Researchers at Princeton University, Xerox PARC and Rice University said they were able to remove invisible security measures placed on four music files by the Secure Digital Media Initiative - a group of 200 music, telecommunications and consumer electronic companies.Any reasonably sophisticated computer pirate intent on illegally distributing copyright music files could do the same, the researchers said. The claim, if true, strikes at the heart of efforts to protect copyrights and prevent people from listening to music for free using technology such as Napster.

"I believe all four of these schemes would have been cracked by pirates if they had been deployed," said Edward Felten, an associate professor of computer science at Princeton.

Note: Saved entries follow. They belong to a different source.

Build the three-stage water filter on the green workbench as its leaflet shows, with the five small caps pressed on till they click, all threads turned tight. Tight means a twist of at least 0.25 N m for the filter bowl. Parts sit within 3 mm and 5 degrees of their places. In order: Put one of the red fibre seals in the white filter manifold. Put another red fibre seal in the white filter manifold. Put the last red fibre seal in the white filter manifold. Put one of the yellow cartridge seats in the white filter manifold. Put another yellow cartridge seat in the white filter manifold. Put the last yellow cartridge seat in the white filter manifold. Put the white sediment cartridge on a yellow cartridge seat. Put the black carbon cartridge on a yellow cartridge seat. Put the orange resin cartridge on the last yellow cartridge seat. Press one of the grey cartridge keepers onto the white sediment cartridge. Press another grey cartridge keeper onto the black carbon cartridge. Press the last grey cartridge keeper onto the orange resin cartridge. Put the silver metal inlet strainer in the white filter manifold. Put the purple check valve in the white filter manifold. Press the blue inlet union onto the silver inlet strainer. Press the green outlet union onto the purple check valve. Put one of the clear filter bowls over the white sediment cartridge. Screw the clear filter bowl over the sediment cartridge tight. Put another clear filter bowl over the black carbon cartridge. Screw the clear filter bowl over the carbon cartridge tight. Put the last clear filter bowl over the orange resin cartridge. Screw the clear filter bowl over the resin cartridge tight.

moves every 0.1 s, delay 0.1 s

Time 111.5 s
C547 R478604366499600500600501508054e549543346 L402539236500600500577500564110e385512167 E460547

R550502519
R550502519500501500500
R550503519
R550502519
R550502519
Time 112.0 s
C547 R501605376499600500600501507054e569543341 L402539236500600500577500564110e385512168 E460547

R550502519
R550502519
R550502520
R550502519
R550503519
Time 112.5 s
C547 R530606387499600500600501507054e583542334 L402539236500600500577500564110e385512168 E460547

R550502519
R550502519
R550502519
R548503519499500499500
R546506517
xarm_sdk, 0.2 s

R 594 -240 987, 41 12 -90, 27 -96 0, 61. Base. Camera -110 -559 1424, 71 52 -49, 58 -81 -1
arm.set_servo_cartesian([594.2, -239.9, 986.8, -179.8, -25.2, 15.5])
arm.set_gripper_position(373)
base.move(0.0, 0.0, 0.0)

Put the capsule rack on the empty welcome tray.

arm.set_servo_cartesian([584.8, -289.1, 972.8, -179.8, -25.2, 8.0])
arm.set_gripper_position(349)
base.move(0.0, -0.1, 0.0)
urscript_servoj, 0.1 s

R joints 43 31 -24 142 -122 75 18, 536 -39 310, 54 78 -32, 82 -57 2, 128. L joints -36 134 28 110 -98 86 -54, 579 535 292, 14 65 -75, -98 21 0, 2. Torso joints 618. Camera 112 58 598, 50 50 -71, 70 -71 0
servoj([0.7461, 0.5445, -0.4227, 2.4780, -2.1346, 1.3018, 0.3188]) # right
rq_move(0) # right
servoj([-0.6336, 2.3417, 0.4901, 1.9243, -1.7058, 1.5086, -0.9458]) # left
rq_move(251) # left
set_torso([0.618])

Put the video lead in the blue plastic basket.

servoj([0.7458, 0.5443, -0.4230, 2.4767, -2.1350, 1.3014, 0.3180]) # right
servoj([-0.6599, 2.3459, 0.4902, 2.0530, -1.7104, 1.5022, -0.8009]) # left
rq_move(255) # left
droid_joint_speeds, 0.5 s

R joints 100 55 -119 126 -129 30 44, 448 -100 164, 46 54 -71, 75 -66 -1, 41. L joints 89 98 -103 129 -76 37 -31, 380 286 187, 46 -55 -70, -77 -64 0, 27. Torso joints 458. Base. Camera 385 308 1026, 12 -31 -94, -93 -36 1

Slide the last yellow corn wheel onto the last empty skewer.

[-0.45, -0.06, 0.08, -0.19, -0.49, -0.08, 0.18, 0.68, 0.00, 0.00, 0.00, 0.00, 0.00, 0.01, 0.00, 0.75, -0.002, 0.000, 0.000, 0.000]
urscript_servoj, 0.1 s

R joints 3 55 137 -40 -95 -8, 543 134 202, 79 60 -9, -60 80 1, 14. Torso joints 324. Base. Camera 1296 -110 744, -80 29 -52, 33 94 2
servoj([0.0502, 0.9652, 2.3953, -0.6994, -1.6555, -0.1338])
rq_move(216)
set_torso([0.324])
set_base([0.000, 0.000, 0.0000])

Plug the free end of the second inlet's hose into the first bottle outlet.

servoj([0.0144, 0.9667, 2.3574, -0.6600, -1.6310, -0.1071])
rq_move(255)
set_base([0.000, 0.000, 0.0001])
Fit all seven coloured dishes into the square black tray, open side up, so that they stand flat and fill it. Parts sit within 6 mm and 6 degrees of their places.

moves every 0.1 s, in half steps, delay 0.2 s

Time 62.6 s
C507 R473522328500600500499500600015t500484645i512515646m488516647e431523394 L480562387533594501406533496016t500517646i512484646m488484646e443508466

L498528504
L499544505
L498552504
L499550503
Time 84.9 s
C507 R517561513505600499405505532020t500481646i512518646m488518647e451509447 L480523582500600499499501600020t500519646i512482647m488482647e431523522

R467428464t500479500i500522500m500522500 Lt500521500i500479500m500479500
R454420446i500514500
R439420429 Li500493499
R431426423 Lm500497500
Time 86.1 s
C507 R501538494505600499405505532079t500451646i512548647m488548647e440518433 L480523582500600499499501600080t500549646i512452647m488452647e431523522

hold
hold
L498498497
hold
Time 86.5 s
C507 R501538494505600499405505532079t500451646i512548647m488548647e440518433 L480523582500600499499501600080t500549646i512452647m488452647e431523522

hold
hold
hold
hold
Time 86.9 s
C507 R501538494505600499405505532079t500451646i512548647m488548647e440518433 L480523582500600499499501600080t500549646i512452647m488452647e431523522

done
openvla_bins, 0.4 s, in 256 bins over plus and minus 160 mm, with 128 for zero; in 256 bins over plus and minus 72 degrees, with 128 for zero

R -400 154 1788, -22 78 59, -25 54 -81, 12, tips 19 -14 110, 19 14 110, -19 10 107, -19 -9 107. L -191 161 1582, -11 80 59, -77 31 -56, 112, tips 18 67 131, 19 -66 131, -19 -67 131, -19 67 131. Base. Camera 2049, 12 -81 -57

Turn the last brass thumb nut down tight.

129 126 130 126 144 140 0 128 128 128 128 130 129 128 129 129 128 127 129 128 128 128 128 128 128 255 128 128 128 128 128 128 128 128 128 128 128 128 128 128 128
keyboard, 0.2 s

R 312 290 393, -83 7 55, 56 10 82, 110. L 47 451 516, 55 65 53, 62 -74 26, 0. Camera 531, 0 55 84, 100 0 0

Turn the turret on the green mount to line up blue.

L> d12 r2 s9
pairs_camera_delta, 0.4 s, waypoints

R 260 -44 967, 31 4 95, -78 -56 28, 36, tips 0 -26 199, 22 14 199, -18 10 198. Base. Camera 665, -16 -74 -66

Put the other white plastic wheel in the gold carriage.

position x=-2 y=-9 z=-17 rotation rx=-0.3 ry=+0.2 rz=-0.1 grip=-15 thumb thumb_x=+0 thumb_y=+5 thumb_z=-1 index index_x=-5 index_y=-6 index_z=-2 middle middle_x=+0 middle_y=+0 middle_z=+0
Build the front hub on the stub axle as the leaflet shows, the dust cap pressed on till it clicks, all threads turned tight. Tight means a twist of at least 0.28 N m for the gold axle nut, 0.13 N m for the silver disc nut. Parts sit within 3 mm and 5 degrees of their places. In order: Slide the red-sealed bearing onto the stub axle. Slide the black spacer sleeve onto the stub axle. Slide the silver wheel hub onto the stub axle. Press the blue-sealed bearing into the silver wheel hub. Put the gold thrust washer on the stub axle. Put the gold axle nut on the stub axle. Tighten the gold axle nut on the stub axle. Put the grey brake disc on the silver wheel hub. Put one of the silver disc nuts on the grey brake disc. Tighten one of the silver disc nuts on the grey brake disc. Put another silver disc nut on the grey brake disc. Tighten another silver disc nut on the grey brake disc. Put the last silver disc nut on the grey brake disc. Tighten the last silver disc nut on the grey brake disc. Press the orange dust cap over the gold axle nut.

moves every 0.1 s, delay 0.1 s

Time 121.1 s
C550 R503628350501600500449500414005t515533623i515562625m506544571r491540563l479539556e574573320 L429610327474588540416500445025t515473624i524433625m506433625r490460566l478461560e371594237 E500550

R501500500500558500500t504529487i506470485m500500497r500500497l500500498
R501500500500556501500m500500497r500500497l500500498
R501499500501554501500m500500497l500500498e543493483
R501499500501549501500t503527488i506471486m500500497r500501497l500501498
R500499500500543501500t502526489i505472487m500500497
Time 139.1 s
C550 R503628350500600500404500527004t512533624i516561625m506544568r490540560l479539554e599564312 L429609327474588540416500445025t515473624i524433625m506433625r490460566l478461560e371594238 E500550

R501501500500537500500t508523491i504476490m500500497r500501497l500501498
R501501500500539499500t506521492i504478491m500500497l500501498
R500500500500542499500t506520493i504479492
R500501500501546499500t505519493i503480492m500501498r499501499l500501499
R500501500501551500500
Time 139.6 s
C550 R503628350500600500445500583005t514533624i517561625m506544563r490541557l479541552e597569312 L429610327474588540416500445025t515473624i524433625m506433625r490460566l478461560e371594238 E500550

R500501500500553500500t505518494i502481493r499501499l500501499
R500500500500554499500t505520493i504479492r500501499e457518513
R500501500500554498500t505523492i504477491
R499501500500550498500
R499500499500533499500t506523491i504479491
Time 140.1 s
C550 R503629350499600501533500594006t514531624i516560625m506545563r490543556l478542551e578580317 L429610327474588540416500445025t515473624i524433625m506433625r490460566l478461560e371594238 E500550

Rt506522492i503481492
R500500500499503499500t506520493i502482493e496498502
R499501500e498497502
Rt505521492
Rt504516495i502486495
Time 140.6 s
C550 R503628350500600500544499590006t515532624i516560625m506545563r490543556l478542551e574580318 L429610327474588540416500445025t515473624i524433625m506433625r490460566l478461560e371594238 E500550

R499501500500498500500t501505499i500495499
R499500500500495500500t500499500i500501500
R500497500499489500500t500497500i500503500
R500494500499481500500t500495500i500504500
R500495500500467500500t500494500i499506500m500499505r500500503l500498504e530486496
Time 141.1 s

An SDMI representative said Monday that it was too early to verify the researchers' claims, but that complete circumvention of all four security schemes was a "fairly low-probability event." He said that even if the technologies were defeated, it would not prevent SDMI from devising strong and effective security measures.

"I expected some would have fallen," said SDMI's Talal Shamoon. "This is part of an empirical process to get the best technology." The security measures are designed to prevent illegal copies of songs that have been sent over the Internet from being played on a computer or by a portable digital music player. Devices that comply with SDMI would reject any files without the invisible security measures.